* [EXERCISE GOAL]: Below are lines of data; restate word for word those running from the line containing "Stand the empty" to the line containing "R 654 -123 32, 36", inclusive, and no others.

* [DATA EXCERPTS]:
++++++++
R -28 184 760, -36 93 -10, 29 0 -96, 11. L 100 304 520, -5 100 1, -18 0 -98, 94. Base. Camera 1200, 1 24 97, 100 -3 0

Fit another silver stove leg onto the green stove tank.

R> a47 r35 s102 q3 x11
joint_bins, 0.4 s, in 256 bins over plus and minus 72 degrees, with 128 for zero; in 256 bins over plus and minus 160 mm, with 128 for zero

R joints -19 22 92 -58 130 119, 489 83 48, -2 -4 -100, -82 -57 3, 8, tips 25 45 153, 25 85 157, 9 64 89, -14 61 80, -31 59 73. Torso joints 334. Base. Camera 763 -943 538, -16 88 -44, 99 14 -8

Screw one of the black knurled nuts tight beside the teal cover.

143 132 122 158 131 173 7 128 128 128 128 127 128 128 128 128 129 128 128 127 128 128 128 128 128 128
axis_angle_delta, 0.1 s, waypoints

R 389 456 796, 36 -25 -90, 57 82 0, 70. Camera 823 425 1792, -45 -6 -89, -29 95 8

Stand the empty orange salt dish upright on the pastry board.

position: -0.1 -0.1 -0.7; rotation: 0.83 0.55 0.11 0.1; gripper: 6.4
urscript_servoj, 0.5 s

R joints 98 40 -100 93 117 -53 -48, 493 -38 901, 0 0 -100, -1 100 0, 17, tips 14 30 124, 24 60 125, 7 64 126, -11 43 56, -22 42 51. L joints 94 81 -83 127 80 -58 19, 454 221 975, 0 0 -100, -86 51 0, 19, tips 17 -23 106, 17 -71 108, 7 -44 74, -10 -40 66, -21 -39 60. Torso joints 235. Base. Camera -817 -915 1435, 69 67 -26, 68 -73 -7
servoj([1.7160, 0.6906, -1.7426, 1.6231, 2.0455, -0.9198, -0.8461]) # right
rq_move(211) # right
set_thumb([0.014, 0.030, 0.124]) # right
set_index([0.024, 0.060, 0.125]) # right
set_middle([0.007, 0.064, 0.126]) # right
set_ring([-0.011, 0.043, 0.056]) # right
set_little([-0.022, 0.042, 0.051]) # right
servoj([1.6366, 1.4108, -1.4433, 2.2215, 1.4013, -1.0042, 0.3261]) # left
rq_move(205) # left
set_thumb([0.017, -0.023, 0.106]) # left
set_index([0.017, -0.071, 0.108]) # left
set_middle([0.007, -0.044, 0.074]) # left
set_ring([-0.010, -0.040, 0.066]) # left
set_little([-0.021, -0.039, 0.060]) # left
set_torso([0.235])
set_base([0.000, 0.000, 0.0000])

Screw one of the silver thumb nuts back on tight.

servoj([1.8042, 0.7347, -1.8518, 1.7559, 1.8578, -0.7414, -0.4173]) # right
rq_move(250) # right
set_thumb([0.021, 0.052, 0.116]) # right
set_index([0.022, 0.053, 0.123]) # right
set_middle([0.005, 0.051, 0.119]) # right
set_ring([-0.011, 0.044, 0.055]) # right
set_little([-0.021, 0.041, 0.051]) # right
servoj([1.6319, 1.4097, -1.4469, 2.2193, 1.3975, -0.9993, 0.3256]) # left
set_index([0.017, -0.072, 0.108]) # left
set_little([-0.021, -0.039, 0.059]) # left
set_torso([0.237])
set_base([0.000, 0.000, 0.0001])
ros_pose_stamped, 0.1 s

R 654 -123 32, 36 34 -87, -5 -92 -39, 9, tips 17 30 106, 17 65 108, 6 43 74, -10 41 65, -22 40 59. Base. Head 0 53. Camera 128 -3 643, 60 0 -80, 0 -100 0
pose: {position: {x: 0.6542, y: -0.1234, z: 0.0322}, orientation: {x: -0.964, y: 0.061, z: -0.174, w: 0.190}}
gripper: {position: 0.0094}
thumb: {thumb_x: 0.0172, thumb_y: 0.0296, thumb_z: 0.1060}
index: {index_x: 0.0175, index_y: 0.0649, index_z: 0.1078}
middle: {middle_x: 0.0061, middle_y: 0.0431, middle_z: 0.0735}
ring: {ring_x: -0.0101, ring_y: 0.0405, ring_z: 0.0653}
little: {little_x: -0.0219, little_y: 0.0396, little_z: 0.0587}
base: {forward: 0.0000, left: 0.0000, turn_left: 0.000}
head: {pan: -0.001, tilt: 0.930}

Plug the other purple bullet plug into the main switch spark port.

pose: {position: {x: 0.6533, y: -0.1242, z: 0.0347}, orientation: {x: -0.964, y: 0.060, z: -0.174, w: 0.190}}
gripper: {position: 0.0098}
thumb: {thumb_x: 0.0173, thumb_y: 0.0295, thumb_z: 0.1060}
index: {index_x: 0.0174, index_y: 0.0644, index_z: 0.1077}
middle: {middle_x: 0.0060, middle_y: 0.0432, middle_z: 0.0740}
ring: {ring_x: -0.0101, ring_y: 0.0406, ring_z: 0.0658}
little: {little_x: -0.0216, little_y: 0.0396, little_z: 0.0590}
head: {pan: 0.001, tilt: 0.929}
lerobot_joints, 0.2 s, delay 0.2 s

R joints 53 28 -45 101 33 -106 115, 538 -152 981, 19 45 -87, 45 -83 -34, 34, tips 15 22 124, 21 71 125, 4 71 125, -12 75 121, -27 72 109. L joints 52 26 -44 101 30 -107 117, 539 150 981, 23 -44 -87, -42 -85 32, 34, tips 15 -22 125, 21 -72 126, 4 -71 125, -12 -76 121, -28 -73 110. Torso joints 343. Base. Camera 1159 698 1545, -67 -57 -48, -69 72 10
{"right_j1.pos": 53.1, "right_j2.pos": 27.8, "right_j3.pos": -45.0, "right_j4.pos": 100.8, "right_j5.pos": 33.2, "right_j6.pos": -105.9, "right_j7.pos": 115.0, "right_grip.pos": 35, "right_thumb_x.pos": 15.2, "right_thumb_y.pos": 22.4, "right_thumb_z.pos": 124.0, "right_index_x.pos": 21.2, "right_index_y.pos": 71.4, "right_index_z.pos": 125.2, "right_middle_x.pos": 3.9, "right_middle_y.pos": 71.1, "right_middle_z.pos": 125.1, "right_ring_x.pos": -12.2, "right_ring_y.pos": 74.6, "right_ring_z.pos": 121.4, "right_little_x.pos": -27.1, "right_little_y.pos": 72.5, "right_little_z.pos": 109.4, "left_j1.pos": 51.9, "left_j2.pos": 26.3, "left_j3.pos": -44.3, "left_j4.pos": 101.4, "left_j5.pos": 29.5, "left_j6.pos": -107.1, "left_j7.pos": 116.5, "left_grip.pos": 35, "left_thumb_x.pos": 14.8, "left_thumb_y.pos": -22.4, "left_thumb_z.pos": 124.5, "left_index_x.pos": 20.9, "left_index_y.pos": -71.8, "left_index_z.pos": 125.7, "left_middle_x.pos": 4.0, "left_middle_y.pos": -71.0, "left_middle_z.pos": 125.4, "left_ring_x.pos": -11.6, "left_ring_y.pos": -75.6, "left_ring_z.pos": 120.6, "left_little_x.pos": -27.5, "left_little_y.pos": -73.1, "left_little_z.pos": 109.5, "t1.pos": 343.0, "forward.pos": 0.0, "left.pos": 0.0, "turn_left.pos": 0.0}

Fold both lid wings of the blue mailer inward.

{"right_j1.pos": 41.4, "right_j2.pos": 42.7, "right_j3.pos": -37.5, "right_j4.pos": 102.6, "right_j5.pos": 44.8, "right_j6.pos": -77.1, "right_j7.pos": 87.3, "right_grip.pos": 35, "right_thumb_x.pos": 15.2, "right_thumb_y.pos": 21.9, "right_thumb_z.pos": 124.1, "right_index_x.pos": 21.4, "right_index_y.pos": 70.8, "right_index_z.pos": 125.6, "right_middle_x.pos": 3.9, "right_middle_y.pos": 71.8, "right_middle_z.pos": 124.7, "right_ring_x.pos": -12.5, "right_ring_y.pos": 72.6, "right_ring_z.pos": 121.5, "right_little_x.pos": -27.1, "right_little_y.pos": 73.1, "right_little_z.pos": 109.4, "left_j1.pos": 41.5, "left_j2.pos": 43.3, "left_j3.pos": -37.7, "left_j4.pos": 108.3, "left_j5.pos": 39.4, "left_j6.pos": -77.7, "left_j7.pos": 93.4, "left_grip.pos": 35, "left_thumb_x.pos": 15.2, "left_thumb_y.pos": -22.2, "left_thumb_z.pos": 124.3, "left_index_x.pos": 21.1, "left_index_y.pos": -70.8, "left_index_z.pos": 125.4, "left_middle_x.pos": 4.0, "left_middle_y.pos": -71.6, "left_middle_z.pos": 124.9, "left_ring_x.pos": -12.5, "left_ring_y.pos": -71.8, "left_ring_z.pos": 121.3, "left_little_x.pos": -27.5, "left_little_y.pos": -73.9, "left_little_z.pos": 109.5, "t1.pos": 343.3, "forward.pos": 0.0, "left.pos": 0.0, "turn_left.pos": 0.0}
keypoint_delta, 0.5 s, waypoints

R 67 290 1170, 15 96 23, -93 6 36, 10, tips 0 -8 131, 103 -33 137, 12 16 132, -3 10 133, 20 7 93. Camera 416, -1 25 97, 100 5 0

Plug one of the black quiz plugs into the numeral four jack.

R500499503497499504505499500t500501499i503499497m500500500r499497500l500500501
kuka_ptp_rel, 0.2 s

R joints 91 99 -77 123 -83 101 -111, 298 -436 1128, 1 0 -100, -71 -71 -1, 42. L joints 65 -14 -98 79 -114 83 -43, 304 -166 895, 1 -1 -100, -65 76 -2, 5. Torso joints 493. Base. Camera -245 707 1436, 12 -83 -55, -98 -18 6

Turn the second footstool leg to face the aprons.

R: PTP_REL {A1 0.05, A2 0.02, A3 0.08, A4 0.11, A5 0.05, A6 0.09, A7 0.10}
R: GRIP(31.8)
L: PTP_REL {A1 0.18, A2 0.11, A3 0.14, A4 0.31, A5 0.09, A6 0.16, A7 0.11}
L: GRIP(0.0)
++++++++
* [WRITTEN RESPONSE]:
Stand the empty orange salt dish upright on the pastry board.

position: -0.1 -0.1 -0.7; rotation: 0.83 0.55 0.11 0.1; gripper: 6.4
urscript_servoj, 0.5 s

R joints 98 40 -100 93 117 -53 -48, 493 -38 901, 0 0 -100, -1 100 0, 17, tips 14 30 124, 24 60 125, 7 64 126, -11 43 56, -22 42 51. L joints 94 81 -83 127 80 -58 19, 454 221 975, 0 0 -100, -86 51 0, 19, tips 17 -23 106, 17 -71 108, 7 -44 74, -10 -40 66, -21 -39 60. Torso joints 235. Base. Camera -817 -915 1435, 69 67 -26, 68 -73 -7
servoj([1.7160, 0.6906, -1.7426, 1.6231, 2.0455, -0.9198, -0.8461]) # right
rq_move(211) # right
set_thumb([0.014, 0.030, 0.124]) # right
set_index([0.024, 0.060, 0.125]) # right
set_middle([0.007, 0.064, 0.126]) # right
set_ring([-0.011, 0.043, 0.056]) # right
set_little([-0.022, 0.042, 0.051]) # right
servoj([1.6366, 1.4108, -1.4433, 2.2215, 1.4013, -1.0042, 0.3261]) # left
rq_move(205) # left
set_thumb([0.017, -0.023, 0.106]) # left
set_index([0.017, -0.071, 0.108]) # left
set_middle([0.007, -0.044, 0.074]) # left
set_ring([-0.010, -0.040, 0.066]) # left
set_little([-0.021, -0.039, 0.060]) # left
set_torso([0.235])
set_base([0.000, 0.000, 0.0000])

Screw one of the silver thumb nuts back on tight.

servoj([1.8042, 0.7347, -1.8518, 1.7559, 1.8578, -0.7414, -0.4173]) # right
rq_move(250) # right
set_thumb([0.021, 0.052, 0.116]) # right
set_index([0.022, 0.053, 0.123]) # right
set_middle([0.005, 0.051, 0.119]) # right
set_ring([-0.011, 0.044, 0.055]) # right
set_little([-0.021, 0.041, 0.051]) # right
servoj([1.6319, 1.4097, -1.4469, 2.2193, 1.3975, -0.9993, 0.3256]) # left
set_index([0.017, -0.072, 0.108]) # left
set_little([-0.021, -0.039, 0.059]) # left
set_torso([0.237])
set_base([0.000, 0.000, 0.0001])
ros_pose_stamped, 0.1 s

R 654 -123 32, 36 34 -87, -5 -92 -39, 9, tips 17 30 106, 17 65 108, 6 43 74, -10 41 65, -22 40 59. Base. Head 0 53. Camera 128 -3 643, 60 0 -80, 0 -100 0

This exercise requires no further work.